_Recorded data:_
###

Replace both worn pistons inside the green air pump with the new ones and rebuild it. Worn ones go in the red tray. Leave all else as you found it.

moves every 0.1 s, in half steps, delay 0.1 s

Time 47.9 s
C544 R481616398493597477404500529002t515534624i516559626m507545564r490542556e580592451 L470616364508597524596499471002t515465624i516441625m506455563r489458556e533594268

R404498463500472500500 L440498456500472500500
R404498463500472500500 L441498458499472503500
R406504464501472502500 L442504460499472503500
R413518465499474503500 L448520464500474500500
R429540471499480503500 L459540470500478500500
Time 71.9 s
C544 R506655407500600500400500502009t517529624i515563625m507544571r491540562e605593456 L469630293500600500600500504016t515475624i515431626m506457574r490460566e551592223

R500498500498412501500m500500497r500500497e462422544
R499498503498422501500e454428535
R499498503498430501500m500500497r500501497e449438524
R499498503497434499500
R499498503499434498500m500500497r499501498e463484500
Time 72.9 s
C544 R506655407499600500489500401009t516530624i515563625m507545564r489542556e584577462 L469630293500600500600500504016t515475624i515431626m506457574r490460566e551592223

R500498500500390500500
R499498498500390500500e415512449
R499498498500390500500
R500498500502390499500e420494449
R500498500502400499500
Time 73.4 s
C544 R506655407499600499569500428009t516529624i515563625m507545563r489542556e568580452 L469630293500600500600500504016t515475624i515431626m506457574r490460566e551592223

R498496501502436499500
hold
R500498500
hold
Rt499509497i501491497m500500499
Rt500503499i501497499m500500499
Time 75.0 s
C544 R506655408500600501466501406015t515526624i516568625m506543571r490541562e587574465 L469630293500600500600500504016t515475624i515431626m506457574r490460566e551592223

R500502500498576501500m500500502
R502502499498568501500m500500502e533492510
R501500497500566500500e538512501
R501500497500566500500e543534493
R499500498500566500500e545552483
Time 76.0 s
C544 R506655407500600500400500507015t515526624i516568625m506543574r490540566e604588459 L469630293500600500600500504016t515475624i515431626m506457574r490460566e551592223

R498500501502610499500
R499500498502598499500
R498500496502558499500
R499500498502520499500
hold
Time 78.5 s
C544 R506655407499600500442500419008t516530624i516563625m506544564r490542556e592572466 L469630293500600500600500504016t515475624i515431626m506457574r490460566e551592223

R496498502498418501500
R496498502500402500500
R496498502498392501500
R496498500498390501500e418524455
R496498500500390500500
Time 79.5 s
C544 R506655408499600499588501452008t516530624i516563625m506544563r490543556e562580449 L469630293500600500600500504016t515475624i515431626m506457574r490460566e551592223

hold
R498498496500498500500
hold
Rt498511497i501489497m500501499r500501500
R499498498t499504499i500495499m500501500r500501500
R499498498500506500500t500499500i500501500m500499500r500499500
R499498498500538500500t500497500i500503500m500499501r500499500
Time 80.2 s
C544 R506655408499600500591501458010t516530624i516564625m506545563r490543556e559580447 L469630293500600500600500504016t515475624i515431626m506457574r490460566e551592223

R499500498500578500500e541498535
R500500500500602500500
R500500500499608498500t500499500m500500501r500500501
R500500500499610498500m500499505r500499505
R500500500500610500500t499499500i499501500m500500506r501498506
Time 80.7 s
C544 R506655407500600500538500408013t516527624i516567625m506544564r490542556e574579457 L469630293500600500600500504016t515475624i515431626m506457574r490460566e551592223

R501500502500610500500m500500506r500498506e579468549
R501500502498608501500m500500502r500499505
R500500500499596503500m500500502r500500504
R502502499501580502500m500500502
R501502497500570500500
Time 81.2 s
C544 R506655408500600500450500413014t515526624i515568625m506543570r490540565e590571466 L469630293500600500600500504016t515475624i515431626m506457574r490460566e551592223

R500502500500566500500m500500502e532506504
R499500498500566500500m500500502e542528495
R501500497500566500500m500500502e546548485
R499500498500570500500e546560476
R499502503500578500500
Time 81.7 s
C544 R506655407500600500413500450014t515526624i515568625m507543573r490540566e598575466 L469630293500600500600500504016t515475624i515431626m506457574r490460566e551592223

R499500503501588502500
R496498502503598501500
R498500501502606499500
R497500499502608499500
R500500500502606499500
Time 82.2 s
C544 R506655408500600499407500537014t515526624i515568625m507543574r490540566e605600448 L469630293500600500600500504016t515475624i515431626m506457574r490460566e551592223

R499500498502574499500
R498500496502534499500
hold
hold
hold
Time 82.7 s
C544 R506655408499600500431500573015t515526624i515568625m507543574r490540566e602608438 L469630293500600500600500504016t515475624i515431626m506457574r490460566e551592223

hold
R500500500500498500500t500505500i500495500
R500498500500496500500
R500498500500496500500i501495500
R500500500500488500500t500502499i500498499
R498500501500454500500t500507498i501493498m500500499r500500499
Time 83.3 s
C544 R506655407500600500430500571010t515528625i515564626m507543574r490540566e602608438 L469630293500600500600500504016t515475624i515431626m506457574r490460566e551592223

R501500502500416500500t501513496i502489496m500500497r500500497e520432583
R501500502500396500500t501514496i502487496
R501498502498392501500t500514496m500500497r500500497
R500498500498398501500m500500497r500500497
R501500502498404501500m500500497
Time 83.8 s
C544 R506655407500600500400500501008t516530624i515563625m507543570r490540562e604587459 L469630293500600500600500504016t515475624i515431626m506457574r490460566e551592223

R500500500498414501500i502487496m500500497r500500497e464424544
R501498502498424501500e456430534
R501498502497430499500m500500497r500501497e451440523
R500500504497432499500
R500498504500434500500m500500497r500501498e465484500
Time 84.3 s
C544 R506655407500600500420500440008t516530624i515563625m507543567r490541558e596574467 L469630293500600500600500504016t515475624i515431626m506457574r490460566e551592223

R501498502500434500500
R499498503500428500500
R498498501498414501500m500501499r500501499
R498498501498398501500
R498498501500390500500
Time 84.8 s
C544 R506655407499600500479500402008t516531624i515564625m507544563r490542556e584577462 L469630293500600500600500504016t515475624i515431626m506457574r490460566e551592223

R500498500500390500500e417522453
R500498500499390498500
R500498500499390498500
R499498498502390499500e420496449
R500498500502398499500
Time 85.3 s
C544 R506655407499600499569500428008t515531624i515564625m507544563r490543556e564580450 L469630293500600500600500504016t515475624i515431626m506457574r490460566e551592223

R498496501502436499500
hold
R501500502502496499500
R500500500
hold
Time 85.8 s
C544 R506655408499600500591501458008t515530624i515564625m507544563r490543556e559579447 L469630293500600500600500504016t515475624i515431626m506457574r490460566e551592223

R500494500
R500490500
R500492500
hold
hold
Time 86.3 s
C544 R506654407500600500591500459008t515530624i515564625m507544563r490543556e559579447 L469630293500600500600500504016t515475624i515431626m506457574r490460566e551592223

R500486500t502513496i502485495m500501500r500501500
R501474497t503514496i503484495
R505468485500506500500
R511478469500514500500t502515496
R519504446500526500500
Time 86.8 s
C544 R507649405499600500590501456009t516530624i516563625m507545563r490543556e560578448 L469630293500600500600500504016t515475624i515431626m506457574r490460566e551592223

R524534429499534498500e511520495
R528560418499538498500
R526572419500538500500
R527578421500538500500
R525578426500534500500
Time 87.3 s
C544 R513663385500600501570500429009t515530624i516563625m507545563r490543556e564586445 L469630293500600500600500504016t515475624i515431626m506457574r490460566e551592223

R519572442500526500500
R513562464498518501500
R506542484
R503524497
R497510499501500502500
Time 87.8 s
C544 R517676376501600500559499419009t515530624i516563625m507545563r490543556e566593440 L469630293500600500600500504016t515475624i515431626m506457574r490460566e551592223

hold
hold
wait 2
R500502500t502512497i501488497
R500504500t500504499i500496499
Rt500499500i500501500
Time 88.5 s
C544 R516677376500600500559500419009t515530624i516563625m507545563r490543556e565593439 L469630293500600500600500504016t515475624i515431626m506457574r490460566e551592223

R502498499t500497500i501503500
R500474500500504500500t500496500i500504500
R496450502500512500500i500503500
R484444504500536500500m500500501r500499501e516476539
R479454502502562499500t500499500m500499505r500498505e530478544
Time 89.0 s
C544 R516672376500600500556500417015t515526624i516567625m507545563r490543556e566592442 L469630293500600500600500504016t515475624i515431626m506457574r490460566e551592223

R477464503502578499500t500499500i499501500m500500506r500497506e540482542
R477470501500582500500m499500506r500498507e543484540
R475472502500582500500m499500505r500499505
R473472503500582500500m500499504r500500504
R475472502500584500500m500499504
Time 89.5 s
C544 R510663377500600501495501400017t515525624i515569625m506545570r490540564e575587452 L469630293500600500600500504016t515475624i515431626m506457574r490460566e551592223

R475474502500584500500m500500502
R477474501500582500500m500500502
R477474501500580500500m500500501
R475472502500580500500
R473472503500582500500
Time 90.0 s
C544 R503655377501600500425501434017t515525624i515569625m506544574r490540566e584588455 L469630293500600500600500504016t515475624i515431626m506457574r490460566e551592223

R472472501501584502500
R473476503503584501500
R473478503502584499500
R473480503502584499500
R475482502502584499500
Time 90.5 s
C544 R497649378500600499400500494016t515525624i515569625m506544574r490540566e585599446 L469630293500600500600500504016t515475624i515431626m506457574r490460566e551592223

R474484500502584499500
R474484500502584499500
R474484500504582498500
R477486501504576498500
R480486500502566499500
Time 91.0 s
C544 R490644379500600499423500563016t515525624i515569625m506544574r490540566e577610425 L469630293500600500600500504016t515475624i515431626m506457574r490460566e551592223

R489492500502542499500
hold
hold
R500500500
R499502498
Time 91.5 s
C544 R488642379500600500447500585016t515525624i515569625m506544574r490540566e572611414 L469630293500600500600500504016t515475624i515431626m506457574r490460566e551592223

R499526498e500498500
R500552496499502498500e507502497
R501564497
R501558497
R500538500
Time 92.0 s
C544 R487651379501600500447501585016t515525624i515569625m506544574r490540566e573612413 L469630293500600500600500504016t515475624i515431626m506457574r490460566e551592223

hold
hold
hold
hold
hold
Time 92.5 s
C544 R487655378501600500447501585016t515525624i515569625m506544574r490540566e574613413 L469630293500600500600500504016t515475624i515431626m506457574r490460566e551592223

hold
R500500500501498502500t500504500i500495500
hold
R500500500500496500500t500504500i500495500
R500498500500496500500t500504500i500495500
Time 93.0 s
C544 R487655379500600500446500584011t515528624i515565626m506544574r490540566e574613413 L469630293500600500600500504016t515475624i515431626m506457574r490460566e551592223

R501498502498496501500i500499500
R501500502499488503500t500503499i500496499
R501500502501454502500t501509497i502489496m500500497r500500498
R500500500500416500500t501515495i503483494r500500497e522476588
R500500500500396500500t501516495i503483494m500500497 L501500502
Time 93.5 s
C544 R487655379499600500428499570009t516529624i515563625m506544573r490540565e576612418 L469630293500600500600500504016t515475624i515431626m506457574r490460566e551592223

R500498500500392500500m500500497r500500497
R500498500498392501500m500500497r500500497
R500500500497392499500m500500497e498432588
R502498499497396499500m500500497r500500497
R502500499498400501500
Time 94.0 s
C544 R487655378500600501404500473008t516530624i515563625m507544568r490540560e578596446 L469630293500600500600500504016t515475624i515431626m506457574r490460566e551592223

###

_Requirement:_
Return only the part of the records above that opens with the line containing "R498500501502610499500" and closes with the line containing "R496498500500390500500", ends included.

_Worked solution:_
R498500501502610499500
R499500498502598499500
R498500496502558499500
R499500498502520499500
hold
Time 78.5 s
C544 R506655407499600500442500419008t516530624i516563625m506544564r490542556e592572466 L469630293500600500600500504016t515475624i515431626m506457574r490460566e551592223

R496498502498418501500
R496498502500402500500
R496498502498392501500
R496498500498390501500e418524455
R496498500500390500500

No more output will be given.